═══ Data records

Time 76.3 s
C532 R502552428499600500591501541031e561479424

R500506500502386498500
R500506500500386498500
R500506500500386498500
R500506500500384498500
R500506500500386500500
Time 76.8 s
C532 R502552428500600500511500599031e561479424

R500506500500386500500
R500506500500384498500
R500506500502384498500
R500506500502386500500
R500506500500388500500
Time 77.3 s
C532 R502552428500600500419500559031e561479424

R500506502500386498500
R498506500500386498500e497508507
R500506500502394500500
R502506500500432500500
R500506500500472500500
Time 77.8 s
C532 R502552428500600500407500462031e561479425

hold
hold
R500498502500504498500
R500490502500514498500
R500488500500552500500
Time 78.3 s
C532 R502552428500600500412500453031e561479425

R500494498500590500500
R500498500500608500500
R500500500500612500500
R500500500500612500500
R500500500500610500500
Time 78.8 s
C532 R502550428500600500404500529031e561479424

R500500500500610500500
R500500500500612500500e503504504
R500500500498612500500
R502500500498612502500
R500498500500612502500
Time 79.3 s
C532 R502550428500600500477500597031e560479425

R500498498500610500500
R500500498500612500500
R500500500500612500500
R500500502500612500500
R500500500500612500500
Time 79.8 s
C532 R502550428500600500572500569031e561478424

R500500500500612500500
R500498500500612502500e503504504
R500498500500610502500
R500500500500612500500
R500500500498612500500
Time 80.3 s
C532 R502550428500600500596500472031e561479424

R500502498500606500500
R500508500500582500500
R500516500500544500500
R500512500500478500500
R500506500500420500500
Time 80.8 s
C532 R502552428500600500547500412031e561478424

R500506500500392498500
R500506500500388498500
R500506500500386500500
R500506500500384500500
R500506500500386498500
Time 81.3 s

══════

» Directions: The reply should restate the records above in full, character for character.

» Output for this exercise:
Time 76.3 s
C532 R502552428499600500591501541031e561479424

R500506500502386498500
R500506500500386498500
R500506500500386498500
R500506500500384498500
R500506500500386500500
Time 76.8 s
C532 R502552428500600500511500599031e561479424

R500506500500386500500
R500506500500384498500
R500506500502384498500
R500506500502386500500
R500506500500388500500
Time 77.3 s
C532 R502552428500600500419500559031e561479424

R500506502500386498500
R498506500500386498500e497508507
R500506500502394500500
R502506500500432500500
R500506500500472500500
Time 77.8 s
C532 R502552428500600500407500462031e561479425

hold
hold
R500498502500504498500
R500490502500514498500
R500488500500552500500
Time 78.3 s
C532 R502552428500600500412500453031e561479425

R500494498500590500500
R500498500500608500500
R500500500500612500500
R500500500500612500500
R500500500500610500500
Time 78.8 s
C532 R502550428500600500404500529031e561479424

R500500500500610500500
R500500500500612500500e503504504
R500500500498612500500
R502500500498612502500
R500498500500612502500
Time 79.3 s
C532 R502550428500600500477500597031e560479425

R500498498500610500500
R500500498500612500500
R500500500500612500500
R500500502500612500500
R500500500500612500500
Time 79.8 s
C532 R502550428500600500572500569031e561478424

R500500500500612500500
R500498500500612502500e503504504
R500498500500610502500
R500500500500612500500
R500500500498612500500
Time 80.3 s
C532 R502550428500600500596500472031e561479424

R500502498500606500500
R500508500500582500500
R500516500500544500500
R500512500500478500500
R500506500500420500500
Time 80.8 s
C532 R502552428500600500547500412031e561478424

R500506500500392498500
R500506500500388498500
R500506500500386500500
R500506500500384500500
R500506500500386498500
Time 81.3 s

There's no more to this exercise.